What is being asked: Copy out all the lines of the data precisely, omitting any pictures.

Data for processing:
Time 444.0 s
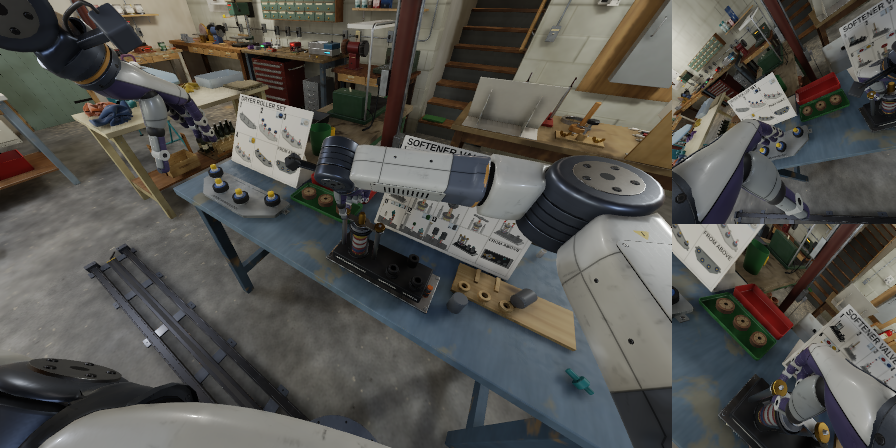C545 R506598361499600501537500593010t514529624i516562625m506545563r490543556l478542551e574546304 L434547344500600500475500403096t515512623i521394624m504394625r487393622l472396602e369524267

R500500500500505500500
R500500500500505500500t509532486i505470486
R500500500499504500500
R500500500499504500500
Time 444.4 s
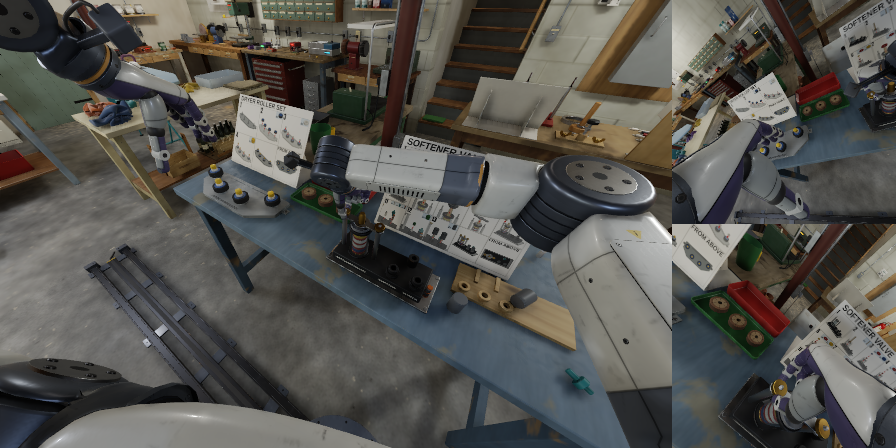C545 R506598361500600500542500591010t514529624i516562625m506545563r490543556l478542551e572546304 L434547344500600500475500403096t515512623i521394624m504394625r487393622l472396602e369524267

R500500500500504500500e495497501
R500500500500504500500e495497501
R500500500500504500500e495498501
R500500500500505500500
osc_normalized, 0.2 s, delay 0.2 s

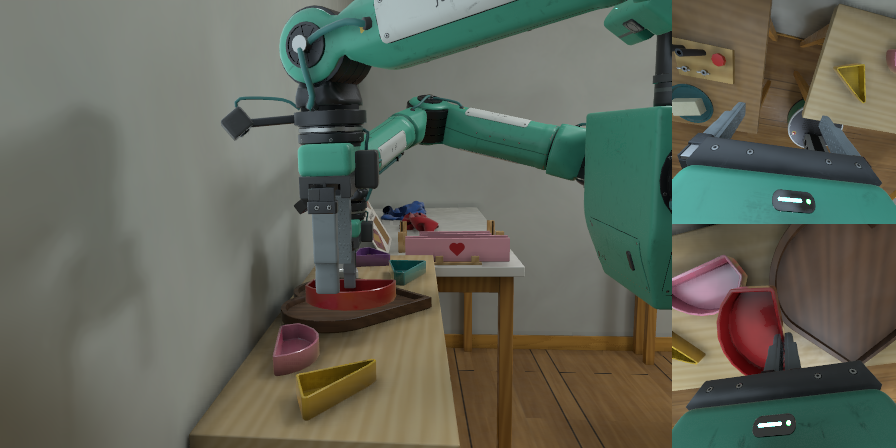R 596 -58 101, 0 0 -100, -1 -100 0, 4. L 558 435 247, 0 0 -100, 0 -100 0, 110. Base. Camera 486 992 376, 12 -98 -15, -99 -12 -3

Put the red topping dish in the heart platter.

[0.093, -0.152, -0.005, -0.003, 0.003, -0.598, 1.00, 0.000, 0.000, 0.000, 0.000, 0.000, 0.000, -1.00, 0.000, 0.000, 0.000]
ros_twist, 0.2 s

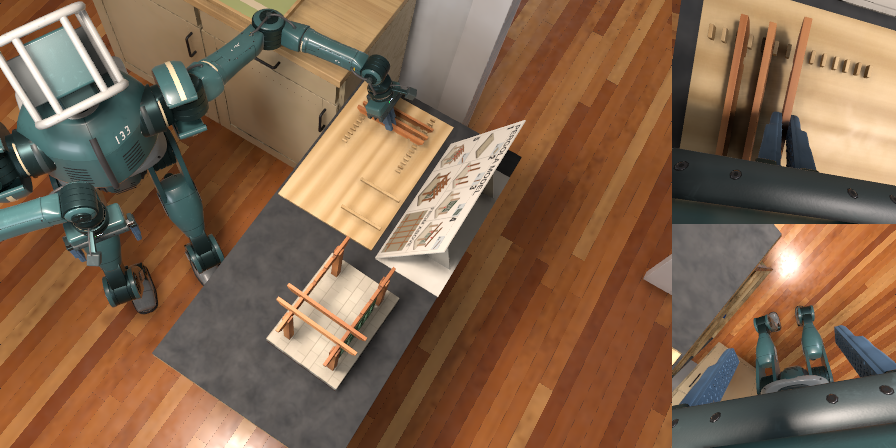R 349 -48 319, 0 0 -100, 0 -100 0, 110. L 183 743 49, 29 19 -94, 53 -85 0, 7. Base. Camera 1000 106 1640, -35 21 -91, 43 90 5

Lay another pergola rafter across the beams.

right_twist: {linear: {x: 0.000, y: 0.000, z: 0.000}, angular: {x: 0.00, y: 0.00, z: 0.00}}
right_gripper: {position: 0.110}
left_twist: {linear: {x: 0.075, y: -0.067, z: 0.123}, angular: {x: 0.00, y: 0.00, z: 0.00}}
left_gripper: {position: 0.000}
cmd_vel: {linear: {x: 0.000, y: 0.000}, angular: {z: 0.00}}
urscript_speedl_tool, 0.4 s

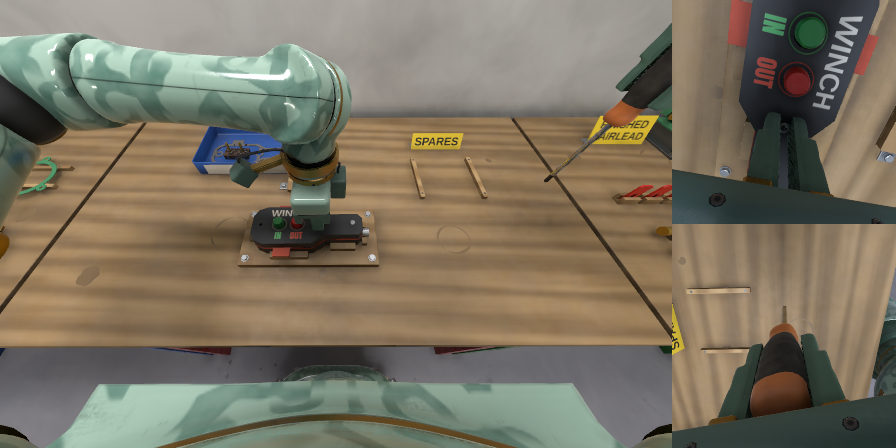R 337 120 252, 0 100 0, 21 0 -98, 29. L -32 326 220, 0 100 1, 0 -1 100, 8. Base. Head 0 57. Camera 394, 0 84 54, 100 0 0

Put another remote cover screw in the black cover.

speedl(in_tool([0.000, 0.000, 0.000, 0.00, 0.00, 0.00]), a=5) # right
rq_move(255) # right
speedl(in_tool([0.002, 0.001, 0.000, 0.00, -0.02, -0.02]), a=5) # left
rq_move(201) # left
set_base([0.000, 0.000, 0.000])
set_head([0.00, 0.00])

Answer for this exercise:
Time 444.0 s
C545 R506598361499600501537500593010t514529624i516562625m506545563r490543556l478542551e574546304 L434547344500600500475500403096t515512623i521394624m504394625r487393622l472396602e369524267

R500500500500505500500
R500500500500505500500t509532486i505470486
R500500500499504500500
R500500500499504500500
Time 444.4 s
C545 R506598361500600500542500591010t514529624i516562625m506545563r490543556l478542551e572546304 L434547344500600500475500403096t515512623i521394624m504394625r487393622l472396602e369524267

R500500500500504500500e495497501
R500500500500504500500e495497501
R500500500500504500500e495498501
R500500500500505500500
osc_normalized, 0.2 s, delay 0.2 s

R 596 -58 101, 0 0 -100, -1 -100 0, 4. L 558 435 247, 0 0 -100, 0 -100 0, 110. Base. Camera 486 992 376, 12 -98 -15, -99 -12 -3

Put the red topping dish in the heart platter.

[0.093, -0.152, -0.005, -0.003, 0.003, -0.598, 1.00, 0.000, 0.000, 0.000, 0.000, 0.000, 0.000, -1.00, 0.000, 0.000, 0.000]
ros_twist, 0.2 s

R 349 -48 319, 0 0 -100, 0 -100 0, 110. L 183 743 49, 29 19 -94, 53 -85 0, 7. Base. Camera 1000 106 1640, -35 21 -91, 43 90 5

Lay another pergola rafter across the beams.

right_twist: {linear: {x: 0.000, y: 0.000, z: 0.000}, angular: {x: 0.00, y: 0.00, z: 0.00}}
right_gripper: {position: 0.110}
left_twist: {linear: {x: 0.075, y: -0.067, z: 0.123}, angular: {x: 0.00, y: 0.00, z: 0.00}}
left_gripper: {position: 0.000}
cmd_vel: {linear: {x: 0.000, y: 0.000}, angular: {z: 0.00}}
urscript_speedl_tool, 0.4 s

R 337 120 252, 0 100 0, 21 0 -98, 29. L -32 326 220, 0 100 1, 0 -1 100, 8. Base. Head 0 57. Camera 394, 0 84 54, 100 0 0

Put another remote cover screw in the black cover.

speedl(in_tool([0.000, 0.000, 0.000, 0.00, 0.00, 0.00]), a=5) # right
rq_move(255) # right
speedl(in_tool([0.002, 0.001, 0.000, 0.00, -0.02, -0.02]), a=5) # left
rq_move(201) # left
set_base([0.000, 0.000, 0.000])
set_head([0.00, 0.00])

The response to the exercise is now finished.